Sonntag, 5. Januar 2014

Sonntag & Königsberger Klopse



Wie ich früher schon einmal schrieb - ein Rezept aus einer unserer verlorenen Provinzen – Königsberger Klopse (wahrscheinlich ist das der einzige Zusammenhang, in dem dieser altehrwürdige, fast vergangene Ort in diesem Land noch in einem allgemeineren Bewußtsein ist), ein klassisches deutsches Gericht, von dem es natürlich gerade deshalb Varianten gibt.

Auch als Maßnahme zur Vermehrung der hausinternen Harmonie (sie kommt ursprünglich in etwa aus der Gegend) hatte ich es meiner Frau Mutter überlassen, eines ihrer Lieblingsgerichte zu kochen, es wurde dann doch irgendwie ein Gemeinschaftsprojekt.

Dieser Beitrag ist nicht lieblos dahin geschrieben, mir läuft nur gerade etwas die Zeit weg, und heute ist schon Epiphanias, und ich wollte doch noch unbedingt die Predigt des Herrn Roloff dazu bringen.

Daher nur in Kürze das Rezept, wie es an diesem Tage ausfiel: Meine Frau Mutter hatte, als ich vom Kirchgang zurückkam, eigentlich nur Fleischklöße (aus Gehacktem vom Rind und Schwein, kleingeschnittenen Zwiebeln, Pfeffer und Salz, Eigelb und Semmelmehl) zusammen mit nochmals Zwiebeln gekocht, da fehlten also mindestens die Kapern.

Als unbedeutende Hilfeleistung habe ich diese also (reichlich) in den Sud geworfen (eigentlich gehören sie in die Klopse), zusammen mit eingelegtem grünen Pfeffer, Piment und Lorbeerblättern und ¼ Liter Weißwein. Sie hat dann später, als ich die Klöße herausgenommen hatte, in den Sud noch Butter, Mehl und Eigelb gerührt, das ist das, was auf dem ersten Bild in der Terrine zu sehen ist, da sind die Fleischklöße noch versteckt.

Dazu Pellkartoffeln.
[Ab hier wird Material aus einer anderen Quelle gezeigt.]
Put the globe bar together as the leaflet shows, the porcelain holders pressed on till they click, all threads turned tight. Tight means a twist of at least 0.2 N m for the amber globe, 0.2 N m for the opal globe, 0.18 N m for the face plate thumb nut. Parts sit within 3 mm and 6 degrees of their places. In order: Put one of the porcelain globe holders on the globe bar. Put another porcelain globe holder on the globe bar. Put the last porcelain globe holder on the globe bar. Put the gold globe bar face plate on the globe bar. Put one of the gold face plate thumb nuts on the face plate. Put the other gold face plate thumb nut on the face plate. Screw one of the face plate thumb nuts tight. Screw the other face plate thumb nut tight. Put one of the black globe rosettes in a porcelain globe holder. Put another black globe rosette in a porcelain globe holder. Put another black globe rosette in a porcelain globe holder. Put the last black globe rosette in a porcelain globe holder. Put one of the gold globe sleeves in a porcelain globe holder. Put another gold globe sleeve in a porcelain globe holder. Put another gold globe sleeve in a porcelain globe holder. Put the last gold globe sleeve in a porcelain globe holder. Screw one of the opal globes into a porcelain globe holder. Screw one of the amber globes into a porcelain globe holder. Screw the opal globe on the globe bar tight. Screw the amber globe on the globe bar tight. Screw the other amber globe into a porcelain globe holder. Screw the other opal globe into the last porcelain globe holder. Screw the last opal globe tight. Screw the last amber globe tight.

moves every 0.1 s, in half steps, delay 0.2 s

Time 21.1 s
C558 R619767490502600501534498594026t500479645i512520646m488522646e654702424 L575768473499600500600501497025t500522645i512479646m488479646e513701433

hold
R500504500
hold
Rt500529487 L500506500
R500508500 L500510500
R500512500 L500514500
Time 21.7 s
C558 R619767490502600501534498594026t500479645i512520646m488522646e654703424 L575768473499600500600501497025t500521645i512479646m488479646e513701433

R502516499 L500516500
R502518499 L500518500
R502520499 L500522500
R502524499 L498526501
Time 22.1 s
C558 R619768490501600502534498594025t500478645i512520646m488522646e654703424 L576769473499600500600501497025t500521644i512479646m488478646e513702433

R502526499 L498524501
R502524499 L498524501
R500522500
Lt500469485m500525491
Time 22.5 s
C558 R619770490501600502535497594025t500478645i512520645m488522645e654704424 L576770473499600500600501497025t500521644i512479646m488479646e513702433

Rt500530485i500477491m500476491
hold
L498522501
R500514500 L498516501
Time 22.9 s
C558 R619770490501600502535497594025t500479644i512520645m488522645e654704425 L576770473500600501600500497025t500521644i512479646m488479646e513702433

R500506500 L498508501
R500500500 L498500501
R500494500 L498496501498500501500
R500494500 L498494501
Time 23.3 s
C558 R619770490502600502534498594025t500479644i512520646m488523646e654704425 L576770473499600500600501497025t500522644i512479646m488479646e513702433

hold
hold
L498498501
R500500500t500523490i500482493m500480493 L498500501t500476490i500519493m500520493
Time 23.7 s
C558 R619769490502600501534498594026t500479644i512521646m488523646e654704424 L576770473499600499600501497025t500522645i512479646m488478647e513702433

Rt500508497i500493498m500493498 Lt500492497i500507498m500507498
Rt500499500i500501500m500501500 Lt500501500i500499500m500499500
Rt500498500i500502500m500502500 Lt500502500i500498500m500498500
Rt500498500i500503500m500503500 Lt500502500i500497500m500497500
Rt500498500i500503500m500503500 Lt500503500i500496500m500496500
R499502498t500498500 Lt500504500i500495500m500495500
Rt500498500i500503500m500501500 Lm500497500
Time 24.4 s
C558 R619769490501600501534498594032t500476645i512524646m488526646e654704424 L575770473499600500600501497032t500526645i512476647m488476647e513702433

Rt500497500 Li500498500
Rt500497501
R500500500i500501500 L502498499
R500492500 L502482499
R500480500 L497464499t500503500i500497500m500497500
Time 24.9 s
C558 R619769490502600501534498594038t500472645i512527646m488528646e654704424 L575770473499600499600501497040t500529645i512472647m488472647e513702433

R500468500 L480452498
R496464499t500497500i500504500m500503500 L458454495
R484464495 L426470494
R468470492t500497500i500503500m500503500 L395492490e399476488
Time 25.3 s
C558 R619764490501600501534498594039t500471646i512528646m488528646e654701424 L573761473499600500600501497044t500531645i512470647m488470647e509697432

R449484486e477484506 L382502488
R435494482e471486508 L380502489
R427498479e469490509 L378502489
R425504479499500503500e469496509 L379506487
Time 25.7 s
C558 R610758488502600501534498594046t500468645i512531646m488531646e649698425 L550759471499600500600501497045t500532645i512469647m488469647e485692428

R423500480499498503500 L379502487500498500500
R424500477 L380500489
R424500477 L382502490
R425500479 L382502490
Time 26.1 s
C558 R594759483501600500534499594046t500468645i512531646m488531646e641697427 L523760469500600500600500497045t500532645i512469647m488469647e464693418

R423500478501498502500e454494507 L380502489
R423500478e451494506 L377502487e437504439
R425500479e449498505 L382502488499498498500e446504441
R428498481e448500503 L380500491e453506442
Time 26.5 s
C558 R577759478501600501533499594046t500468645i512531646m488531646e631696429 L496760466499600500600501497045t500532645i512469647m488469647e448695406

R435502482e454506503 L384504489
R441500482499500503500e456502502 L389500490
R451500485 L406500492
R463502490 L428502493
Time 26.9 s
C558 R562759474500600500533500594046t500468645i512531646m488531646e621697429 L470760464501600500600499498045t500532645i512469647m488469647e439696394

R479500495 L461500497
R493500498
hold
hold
Wie hatten wohl unseren rustikalen Tag.




Kommentare:

naturgesetz hat gesagt…

That's unfortunate about the capers, but I'm guessing it was still a very tasty meal. And after guessing at what the "pell" in "pellkartoffeln" and careful comparison of the first two pictures with the third, I think I've figured out where the potatoes o your plate came from, and why they're not brown like the ones in the bowl — rustic indeed!

MartininBroda hat gesagt…

Nothing to worry about, at the end it was all wonderful. And it's nearly the same word in German and English - "pellen" - "pealing", so indeed it were potatoes in the skin.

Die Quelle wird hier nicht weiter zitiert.